By Terence Corcoran
Indalex pensioners handed raw deal by Supreme Court
You don't have to be member of the United Steelworkers to recognize that pensioners of the bankrupt Toronto aluminum processor Indalex were handed a raw deal by the Supreme Court of Canada in a decision last Friday. The effect of the decision is that, as the company marched toward bankruptcy in 2009, a series of manoeuvres and court decisions ended up shortchanging the company's pensioned employees in favour of financial creditors and others.

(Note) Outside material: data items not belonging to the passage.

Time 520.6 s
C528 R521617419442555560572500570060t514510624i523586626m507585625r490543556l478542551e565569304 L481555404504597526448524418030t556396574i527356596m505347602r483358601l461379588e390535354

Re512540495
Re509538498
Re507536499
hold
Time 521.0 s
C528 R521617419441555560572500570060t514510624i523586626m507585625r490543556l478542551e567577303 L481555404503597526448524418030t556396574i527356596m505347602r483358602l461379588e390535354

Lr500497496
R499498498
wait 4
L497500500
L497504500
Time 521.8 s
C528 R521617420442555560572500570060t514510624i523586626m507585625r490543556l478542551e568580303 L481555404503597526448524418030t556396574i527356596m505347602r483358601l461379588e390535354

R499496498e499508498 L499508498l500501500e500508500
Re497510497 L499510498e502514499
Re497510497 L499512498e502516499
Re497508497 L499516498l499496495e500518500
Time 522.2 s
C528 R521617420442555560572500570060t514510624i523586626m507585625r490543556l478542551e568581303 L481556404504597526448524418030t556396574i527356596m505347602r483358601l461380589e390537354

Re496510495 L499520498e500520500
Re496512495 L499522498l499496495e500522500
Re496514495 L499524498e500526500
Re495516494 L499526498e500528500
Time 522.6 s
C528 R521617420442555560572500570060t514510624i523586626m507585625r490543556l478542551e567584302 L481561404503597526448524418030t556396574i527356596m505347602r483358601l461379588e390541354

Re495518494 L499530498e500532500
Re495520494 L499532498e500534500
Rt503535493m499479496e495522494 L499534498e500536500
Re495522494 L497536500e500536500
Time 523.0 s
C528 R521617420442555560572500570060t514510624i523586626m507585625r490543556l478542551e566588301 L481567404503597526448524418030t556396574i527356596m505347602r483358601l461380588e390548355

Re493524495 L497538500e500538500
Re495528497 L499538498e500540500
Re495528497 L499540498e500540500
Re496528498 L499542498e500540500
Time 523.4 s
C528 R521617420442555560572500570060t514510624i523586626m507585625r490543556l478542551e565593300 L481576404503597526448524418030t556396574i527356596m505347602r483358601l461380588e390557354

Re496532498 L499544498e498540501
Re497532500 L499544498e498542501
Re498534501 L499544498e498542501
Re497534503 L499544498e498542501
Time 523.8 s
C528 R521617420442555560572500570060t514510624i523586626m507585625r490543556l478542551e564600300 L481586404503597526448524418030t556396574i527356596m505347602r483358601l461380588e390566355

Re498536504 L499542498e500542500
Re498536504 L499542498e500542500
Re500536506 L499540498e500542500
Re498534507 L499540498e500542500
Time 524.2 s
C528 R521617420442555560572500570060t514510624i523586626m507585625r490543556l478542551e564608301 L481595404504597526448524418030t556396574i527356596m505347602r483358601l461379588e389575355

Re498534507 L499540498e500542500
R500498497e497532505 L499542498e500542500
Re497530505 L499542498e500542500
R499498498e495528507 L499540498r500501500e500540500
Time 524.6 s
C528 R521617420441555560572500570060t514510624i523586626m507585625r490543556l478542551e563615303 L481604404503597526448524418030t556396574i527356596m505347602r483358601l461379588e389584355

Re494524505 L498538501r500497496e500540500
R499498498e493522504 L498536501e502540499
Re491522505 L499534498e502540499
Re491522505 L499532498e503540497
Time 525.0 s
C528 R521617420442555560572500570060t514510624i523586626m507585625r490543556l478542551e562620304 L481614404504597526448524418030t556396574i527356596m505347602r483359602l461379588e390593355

The pensioners are, however, mainly the victims of inaction in Ottawa, home of the political masters of Canada’s bankruptcy and insolvency regime. The plight of the Indalex pensioners, of which there are about 200, might not be so dire today if Parliament had acted a decade ago to protect pension assets as a “super priority” when companies begin to fail. Instead, parliamentarians lined up behind bankers and others. A 2003 Senate banking committee report rejected the idea of giving pensioners preferences because it felt super-priority status could “reduce the monies available for distribution to creditors.”
Well, yes, that would be the effect, wouldn’t it. But why are “creditors” entitled to priority status over pensioners? The legal and financial professionals who work the lucrative insolvency field in Canada have a list of reasons to put banks and other lenders ahead of employees and pensioners, none of which deserve the reverence and support they’ve received from Ottawa.
The Indalex case pitted Sun Indalex Finance against the United Steelworkers, and against a small group of Indalex executives who also had pensions with the company.